Location
- Country: Canada
- Province: Quebec
- Region: Chaudière-Appalaches
- MRC: Les Appalaches Regional County Municipality

Physical characteristics
- Source: Forest streams
- • location: Thetford Mines
- • coordinates: 45°59′17″N 71°01′39″W﻿ / ﻿45.988033°N 71.027478°W
- • elevation: 385 metres (1,263 ft)
- Mouth: Bras Saint-Victor
- • location: Saint-Éphrem-de-Beauce
- • coordinates: 46°04′30″N 70°54′47″W﻿ / ﻿46.075°N 70.91306°W
- • elevation: 213 metres (699 ft)
- Length: 20.2 kilometres (12.6 mi)

Basin features
- Progression: Bras Saint-Victor, Chaudière River, St. Lawrence River
- River system: St. Lawrence River
- • left: (upstream) ruisseau Dubreuil, ruisseau Tardif Bizier
- • right: (upstream) ruisseau Marois

= Rivière des Hamel =

River in Chaudière-Appalaches, Quebec (Canada)

The rivière des Hamel (in English: Hamel River) is a tributary of the west bank of Bras Saint-Victor which flows into the Chaudière River; the latter flows northward to empty on the south shore of the St. Lawrence River. It flows in the municipalities of Courcelles-Saint-Évariste, Adstock (Sainte-Method-de-Frontenac sector) and Saint-Éphrem-de-Beauce, in the administrative region of Chaudière-Appalaches, in Quebec, in Canada.

== Geography ==

The main neighboring watersheds of the Hamel river are:
- north side: Prévost-Gilbert River, Noire River;
- east side: Bras Saint-Victor, Fabrique stream, Pozer River, Chaudière River;
- south side: Bras Saint-Victor, Bernard stream, Vaseux stream;
- west side: Tardif-Bizier stream, Fortin-Dupuis River, Muskrat river, Petite rivière Muskrat.

The Hamel river has its source on the north side of the route du lac aux Grelots, at 2.1 km northeast of lac aux Grelots, in the municipality of Courcelles-Saint-Évariste.

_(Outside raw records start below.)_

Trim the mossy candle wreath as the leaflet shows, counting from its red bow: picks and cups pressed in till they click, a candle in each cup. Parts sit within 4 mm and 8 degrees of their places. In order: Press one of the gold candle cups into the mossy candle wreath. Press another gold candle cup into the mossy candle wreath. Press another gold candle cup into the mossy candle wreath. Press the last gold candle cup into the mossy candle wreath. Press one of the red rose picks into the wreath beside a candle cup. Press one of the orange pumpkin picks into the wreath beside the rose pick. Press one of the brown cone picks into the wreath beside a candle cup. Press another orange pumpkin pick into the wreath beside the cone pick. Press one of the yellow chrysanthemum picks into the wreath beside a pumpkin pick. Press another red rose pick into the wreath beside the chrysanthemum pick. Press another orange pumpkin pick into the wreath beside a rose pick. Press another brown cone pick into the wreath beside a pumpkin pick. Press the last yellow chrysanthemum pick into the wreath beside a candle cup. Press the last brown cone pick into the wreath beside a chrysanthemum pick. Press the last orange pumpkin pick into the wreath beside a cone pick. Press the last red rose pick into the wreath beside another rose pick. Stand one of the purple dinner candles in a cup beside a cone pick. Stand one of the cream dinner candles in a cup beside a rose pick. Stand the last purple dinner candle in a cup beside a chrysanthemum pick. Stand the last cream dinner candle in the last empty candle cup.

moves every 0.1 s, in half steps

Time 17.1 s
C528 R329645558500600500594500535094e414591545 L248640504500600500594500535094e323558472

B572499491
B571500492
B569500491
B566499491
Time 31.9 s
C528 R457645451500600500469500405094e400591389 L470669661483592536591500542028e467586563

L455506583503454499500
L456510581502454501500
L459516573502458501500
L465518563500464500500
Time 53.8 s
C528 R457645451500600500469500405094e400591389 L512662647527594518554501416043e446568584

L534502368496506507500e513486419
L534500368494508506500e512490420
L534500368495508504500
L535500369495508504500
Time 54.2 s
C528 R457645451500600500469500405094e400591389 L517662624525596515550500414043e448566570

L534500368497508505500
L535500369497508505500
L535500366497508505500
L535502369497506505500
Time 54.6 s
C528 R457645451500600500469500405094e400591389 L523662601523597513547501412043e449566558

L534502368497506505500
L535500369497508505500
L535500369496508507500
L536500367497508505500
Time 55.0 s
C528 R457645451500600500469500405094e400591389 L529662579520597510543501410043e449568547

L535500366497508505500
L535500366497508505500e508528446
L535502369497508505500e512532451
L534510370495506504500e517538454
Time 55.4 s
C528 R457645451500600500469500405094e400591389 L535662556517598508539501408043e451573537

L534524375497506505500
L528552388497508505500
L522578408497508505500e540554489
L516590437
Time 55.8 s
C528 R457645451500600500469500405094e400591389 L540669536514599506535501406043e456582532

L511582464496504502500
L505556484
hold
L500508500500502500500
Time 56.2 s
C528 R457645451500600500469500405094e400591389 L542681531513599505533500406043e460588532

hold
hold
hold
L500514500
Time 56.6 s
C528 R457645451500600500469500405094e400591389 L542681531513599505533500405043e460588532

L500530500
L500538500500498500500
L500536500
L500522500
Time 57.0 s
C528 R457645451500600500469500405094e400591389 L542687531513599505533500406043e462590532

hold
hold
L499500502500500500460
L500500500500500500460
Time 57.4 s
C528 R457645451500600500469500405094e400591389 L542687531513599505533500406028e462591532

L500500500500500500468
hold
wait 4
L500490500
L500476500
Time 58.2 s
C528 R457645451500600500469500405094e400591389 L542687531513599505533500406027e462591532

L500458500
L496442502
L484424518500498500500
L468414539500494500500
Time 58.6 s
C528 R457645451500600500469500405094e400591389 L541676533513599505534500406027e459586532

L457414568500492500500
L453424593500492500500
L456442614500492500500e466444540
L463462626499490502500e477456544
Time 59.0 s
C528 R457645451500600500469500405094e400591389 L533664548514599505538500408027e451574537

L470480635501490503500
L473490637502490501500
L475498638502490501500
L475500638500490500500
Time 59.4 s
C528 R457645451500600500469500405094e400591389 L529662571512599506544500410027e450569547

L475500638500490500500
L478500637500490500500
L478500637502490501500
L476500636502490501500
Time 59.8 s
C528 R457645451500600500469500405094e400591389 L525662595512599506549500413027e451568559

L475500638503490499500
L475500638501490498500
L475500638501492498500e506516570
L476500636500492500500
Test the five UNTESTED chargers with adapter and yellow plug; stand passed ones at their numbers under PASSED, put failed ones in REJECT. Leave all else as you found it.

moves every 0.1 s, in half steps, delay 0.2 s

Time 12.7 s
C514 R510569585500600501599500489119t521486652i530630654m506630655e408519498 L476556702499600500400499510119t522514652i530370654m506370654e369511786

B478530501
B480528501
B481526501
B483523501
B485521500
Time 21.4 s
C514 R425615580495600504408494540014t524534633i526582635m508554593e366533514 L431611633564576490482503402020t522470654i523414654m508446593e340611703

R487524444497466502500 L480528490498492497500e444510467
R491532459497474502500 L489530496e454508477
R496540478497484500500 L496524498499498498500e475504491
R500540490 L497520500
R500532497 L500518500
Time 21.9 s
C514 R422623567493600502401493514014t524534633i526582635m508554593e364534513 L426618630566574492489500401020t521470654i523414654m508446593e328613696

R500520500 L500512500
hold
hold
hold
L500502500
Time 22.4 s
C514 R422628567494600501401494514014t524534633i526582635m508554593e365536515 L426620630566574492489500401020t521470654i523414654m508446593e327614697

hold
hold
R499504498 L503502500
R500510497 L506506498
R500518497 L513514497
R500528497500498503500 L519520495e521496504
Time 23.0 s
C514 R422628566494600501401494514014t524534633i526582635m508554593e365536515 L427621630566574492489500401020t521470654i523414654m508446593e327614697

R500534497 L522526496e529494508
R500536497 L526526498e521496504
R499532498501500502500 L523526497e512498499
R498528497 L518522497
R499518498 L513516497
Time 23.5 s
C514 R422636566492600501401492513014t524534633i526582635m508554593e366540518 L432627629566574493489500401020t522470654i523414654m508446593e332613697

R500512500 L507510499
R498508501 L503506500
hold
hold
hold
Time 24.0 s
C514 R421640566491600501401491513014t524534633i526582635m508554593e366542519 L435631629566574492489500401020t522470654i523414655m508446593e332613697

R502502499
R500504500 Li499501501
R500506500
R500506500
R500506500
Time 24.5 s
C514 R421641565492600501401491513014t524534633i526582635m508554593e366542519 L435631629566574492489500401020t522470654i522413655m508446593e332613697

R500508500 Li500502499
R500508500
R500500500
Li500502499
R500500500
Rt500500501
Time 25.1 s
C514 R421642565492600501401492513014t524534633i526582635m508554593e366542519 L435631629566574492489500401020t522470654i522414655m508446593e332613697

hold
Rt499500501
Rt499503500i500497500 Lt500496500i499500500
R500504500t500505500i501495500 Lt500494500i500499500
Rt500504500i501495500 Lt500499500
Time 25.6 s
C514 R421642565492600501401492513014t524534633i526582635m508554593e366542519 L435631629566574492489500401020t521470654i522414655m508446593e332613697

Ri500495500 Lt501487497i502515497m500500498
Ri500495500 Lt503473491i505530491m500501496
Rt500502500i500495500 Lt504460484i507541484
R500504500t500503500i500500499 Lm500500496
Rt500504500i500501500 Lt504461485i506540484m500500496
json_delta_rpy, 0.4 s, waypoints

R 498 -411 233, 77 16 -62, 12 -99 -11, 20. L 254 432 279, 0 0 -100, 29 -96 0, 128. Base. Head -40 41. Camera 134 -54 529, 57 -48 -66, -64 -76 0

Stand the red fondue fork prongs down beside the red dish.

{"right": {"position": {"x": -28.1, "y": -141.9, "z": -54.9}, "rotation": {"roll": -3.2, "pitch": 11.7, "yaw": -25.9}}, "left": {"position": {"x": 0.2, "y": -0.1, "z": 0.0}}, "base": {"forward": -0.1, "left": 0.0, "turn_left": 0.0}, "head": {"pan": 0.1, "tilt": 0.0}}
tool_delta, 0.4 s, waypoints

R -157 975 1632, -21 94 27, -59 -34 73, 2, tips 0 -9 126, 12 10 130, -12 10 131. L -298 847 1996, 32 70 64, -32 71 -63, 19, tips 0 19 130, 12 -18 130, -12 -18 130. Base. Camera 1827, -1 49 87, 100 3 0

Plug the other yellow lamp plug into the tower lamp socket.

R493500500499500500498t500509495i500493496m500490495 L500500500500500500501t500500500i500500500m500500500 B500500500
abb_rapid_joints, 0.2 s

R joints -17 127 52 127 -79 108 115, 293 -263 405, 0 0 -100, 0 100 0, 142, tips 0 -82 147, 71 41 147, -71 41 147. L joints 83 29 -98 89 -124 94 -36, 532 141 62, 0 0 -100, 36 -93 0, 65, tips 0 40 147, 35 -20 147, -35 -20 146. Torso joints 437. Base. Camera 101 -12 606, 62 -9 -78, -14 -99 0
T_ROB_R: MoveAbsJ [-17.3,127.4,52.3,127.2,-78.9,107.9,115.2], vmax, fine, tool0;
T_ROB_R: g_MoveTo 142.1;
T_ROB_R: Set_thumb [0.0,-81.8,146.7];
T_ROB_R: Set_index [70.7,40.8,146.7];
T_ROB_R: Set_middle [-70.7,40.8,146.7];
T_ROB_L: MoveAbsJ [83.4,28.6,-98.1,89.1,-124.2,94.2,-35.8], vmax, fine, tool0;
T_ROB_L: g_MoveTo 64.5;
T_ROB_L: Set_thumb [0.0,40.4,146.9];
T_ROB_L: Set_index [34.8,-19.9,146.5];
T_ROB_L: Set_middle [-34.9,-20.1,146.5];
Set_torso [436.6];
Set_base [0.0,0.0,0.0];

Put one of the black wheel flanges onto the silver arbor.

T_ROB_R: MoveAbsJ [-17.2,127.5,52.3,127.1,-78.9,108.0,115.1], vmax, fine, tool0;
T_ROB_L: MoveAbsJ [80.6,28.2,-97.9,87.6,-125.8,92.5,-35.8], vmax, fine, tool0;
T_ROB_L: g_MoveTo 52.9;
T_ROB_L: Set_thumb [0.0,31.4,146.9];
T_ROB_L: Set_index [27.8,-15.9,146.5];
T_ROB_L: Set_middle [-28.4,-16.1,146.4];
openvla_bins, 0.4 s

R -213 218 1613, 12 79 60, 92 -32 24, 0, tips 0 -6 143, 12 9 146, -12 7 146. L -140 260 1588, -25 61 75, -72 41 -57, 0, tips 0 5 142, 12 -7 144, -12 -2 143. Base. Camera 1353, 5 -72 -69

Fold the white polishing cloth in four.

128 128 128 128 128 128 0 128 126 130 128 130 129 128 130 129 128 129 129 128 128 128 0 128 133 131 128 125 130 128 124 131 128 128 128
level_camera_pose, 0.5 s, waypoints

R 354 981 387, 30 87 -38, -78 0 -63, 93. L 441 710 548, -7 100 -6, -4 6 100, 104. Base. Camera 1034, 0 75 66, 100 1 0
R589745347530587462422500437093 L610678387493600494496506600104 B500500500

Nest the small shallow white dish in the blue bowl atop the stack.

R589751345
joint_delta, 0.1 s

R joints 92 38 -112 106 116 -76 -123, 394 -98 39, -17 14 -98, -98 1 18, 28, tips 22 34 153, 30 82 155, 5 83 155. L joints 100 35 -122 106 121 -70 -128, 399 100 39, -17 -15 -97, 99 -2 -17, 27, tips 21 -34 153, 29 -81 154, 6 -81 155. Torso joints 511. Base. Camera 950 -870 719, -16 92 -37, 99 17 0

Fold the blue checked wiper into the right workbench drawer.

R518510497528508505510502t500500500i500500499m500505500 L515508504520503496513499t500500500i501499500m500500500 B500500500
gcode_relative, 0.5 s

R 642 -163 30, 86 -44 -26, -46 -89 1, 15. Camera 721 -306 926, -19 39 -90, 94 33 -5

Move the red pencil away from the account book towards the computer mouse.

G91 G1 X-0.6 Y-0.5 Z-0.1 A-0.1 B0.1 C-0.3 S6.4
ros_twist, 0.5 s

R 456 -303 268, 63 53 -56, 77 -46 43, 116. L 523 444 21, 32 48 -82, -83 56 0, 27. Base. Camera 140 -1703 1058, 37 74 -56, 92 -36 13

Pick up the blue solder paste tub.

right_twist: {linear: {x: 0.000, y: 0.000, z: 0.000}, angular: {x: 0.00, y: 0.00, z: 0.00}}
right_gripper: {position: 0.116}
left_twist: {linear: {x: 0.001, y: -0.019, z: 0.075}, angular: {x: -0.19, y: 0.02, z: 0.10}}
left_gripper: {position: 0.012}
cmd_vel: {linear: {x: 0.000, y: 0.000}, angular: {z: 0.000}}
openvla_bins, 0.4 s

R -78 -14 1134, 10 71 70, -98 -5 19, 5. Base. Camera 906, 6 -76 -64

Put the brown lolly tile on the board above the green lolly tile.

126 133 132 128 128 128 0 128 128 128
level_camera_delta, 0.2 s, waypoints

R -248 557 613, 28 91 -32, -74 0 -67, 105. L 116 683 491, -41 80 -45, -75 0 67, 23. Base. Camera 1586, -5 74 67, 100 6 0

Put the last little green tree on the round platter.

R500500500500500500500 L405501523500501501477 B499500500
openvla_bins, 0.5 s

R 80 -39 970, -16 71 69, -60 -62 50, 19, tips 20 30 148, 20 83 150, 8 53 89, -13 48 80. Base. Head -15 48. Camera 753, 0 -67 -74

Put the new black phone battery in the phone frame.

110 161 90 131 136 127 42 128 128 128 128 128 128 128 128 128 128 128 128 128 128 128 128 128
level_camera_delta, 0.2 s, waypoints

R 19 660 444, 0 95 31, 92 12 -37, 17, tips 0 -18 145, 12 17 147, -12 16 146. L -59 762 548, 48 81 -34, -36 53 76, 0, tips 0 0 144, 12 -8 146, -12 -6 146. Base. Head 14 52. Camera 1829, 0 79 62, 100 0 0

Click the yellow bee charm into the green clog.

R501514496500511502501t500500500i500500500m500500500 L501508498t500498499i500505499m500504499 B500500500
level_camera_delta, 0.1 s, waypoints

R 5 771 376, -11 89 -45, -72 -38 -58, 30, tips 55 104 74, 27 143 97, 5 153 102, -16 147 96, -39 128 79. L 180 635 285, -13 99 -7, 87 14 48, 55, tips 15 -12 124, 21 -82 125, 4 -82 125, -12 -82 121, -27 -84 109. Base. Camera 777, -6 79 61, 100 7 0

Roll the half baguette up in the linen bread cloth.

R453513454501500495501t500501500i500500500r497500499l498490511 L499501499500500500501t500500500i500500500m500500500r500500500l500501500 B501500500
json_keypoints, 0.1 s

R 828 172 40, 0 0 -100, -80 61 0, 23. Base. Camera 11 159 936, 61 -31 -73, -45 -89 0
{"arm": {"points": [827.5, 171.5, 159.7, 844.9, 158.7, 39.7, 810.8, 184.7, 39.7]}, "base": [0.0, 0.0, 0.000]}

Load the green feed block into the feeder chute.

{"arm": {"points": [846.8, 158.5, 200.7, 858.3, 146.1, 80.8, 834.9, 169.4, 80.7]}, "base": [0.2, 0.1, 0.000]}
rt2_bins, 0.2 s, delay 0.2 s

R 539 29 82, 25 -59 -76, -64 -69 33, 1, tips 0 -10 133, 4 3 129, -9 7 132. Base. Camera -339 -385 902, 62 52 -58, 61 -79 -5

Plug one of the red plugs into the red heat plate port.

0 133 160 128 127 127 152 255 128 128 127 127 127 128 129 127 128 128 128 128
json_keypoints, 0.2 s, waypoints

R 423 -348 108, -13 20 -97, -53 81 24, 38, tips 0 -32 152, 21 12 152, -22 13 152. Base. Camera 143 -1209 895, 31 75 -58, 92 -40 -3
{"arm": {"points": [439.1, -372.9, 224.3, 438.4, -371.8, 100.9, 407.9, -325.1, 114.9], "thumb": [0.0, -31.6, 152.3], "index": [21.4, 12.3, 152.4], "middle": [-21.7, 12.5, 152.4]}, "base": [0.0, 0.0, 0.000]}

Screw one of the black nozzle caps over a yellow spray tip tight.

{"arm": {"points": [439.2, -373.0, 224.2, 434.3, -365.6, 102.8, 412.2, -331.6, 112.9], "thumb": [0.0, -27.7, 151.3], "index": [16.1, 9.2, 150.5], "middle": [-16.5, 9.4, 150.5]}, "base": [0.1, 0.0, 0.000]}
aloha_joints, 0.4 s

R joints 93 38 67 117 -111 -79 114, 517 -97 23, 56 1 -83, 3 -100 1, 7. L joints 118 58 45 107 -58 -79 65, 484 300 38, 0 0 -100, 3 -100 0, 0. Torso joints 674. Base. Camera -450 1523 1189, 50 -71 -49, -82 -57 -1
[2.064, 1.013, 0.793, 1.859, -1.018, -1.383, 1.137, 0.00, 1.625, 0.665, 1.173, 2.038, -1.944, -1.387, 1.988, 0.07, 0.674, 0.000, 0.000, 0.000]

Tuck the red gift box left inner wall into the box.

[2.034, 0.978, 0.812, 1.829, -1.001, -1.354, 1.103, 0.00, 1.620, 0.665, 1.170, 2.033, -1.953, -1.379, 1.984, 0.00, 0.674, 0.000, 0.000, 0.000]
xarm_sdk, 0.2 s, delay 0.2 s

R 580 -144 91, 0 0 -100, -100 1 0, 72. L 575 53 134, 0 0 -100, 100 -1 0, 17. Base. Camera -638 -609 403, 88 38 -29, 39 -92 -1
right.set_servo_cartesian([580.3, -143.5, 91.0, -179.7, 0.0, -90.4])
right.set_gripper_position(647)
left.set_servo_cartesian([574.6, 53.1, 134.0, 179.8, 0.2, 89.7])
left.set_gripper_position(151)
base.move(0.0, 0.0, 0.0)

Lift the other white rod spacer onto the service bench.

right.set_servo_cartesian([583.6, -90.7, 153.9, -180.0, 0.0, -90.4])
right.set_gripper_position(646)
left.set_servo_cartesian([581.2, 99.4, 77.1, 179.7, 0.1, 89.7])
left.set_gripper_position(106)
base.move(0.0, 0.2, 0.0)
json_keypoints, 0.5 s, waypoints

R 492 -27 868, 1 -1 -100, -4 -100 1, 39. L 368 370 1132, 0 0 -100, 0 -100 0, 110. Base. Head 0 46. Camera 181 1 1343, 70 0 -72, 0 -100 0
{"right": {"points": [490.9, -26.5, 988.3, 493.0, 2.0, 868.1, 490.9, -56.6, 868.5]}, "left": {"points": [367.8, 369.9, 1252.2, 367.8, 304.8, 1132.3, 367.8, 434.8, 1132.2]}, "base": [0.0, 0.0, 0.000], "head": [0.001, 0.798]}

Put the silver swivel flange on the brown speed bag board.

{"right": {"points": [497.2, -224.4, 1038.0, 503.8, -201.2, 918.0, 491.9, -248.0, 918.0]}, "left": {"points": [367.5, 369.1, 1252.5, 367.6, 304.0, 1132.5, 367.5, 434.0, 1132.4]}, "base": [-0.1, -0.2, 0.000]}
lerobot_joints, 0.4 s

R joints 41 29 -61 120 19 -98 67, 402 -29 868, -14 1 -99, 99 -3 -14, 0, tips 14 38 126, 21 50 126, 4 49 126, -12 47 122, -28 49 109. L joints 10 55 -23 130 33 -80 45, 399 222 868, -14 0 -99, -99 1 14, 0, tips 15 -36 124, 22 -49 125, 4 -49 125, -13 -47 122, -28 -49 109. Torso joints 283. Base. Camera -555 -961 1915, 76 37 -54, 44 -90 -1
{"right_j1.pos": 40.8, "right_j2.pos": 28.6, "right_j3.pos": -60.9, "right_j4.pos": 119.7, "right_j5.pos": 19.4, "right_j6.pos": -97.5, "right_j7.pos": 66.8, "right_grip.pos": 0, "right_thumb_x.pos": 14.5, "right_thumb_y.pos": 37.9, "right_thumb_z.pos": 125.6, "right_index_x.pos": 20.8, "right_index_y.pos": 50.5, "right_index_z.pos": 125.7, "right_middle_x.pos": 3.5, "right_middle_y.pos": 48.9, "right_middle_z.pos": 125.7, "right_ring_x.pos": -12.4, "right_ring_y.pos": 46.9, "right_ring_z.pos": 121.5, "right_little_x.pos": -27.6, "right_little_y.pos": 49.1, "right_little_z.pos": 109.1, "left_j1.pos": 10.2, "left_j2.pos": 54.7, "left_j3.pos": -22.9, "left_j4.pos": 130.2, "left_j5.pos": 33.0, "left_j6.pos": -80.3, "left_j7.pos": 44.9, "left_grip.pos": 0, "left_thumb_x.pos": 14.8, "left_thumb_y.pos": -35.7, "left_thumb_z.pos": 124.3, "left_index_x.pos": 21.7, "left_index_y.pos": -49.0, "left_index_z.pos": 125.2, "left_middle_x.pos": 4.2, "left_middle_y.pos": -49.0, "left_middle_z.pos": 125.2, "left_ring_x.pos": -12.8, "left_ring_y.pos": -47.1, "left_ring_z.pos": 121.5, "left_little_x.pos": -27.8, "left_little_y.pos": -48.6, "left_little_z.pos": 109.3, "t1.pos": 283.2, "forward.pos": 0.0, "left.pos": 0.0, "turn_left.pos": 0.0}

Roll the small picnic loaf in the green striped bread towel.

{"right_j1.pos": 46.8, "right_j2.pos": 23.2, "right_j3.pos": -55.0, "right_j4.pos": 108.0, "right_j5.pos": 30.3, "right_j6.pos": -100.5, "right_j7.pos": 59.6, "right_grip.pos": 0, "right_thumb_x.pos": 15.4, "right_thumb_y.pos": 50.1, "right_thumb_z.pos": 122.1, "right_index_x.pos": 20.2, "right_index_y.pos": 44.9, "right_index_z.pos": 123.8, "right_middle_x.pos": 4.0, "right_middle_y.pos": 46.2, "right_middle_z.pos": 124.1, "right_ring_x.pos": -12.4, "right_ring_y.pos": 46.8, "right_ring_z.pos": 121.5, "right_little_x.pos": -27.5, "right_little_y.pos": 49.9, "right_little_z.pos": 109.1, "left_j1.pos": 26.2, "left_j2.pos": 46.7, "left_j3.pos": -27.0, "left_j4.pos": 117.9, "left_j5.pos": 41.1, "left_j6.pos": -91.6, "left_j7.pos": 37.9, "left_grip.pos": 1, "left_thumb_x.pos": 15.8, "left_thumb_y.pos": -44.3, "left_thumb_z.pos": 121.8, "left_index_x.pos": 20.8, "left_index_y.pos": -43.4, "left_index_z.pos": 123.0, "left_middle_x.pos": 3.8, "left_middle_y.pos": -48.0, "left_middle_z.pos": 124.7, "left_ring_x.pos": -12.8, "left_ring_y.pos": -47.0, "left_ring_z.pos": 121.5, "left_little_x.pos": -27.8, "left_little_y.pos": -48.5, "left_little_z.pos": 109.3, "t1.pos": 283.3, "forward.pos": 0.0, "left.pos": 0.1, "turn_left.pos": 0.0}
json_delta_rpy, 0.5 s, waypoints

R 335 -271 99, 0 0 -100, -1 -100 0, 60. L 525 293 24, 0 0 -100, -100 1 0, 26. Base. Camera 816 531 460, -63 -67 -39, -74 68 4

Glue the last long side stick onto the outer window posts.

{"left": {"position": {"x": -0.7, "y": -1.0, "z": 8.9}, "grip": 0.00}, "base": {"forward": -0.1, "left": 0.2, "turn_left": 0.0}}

From its source, the Hamel river flows over 20.2 km divided into the following segments:
- 1.0 km northeasterly, up to the limit between Courcelles-Saint-Évariste and Adstock ("Sainte-Méthode-de-Frontenac" sector);
- 1.3 km north-east, up to the tenth rang road;
- 1.6 km northeasterly, up to the limit of Saint-Éphrem-de-Beauce;
- 1.4 km north, up to the limit of Adstock (Sainte-Method-de-Frontenac sector);
- 0.9 km north, up to route 269;
- 1.4 km north, up to the municipal limit of Saint-Éphrem-de-Beauce;
- 4.0 km north-east, crossing the road from tenth rang to 1.5 km west of the center of the village of Saint-Éphrem-de-Beauce;
- 2.7 km north-east, to route 271 which it intersects at 1.4 km to the north-west from the center of the village of Saint-Éphrem-de-Beauce;
- 1.4 km north-east, up to route 108 which it intersects at 1.6 km north of the center the village of Saint-Éphrem-de-Beauce;
- 3.5 km eastward, up to a bridge on the seventh rang South road;
- 1.0 km towards the northeast, up to its confluence.

The Hamel river "flows on the west bank of the Bras Saint-Victor in the municipality of Saint-Éphrem-de-Beauce. This last river flows into the Chaudière River in Beauceville. The confluence of the Hamel river is located 1.7 km north of the hamlet "Saint-Éphrem-Station" and 3.7 km at the east of the village center of Saint-Éphrem-de-Beauce.

== Toponymy ==
The toponym Rivière des Hamel was made official on May 29, 1980, at the Commission de toponymie du Québec.